Example 3: Rented Property (Rules Largely Unchanged)
A couple rents out a house in Basel for CHF 36'000 per year. They pay CHF 10'000 in mortgage interest. Total assets are CHF 1'200'000, of which the rented property accounts for CHF 600'000 (50%).
- Income: + CHF 36'000 rental income
- Maintenance deduction: − CHF 7'200 (flat rate 20% of CHF 36'000)
- Mortgage interest (from 2028, proportional): CHF 10'000 × 50% = − CHF 5'000 (previously: − CHF 10'000)
- Net taxable income: CHF 23'800 (from 2028) vs. CHF 18'800 (current law)
Example 4: First-Time Purchase from 2028
A couple purchases their first home in 2028. Mortgage interest amounts to CHF 15'000 per year.

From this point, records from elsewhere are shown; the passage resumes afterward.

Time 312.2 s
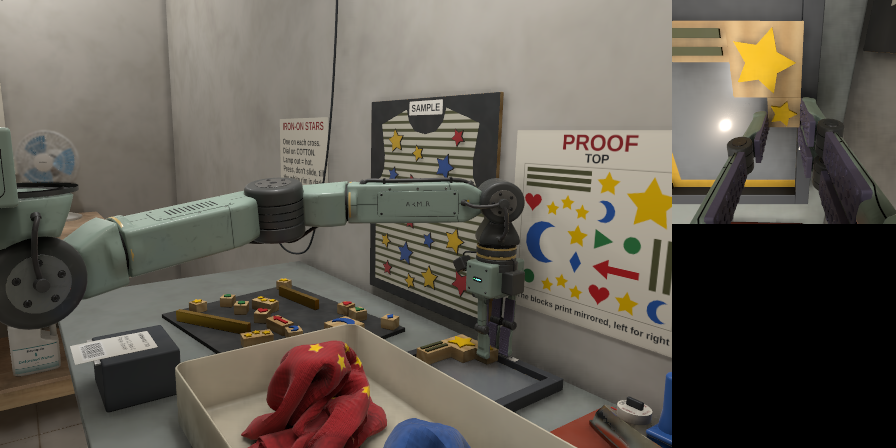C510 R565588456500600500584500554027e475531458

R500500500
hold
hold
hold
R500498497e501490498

- First-time buyer deduction Year 1: CHF 10'000
- First-time buyer deduction Year 2: CHF 9'000 (−10% per year)
- First-time buyer deduction Year 10: CHF 1'000
- From Year 11: No further deduction available
Common Mistakes and Tips
Common Mistakes
- Planning as if the imputed rental value will continue to exist: It will be abolished at the earliest from 2028; current law applies until then
- Assuming owner-occupied property is currently tax-free: Incorrect – the imputed rental value and any cantonal charges currently apply
- Not declaring foreign properties: Declaration obligation applies to properties abroad as well
- Claiming maintenance costs without documentation: Invoices must be retained if claiming actual costs
- Postponing renovations until after 2028: Those planning renovations will lose tax deductibility once the system changes
- Confusing old and new law: Deduction possibilities differ fundamentally depending on the applicable tax period
Tips
- Act now: Implement planned renovations and investments before the system change
- Compare flat-rate vs. actual costs: Evaluate both methods annually
- Use the cantonal tax value: The official tax value is the relevant benchmark for wealth tax
- Retain maintenance receipts: For at least 10 years
- Plan renewal fund contributions: Deductible for condominium owners until the system change
- Seek individual tax advice: Impacts of the system change are highly situation-dependent – especially for landlords, highly leveraged owners and those approaching retirement
Summary
Real estate ownership in Switzerland is tax-complex – and will become even more so with the impending system change. The referendum result of 28 September 2025 marks a historic turning point: the imputed rental value will be abolished, but so will key deductions for owner-occupiers.
During the transition period until at least 2028, careful planning is advisable: renovations already planned should be brought forward, as should contributions to renewal funds. Landlords retain their deduction options substantially, but must factor in the new proportional restriction method for mortgage interest.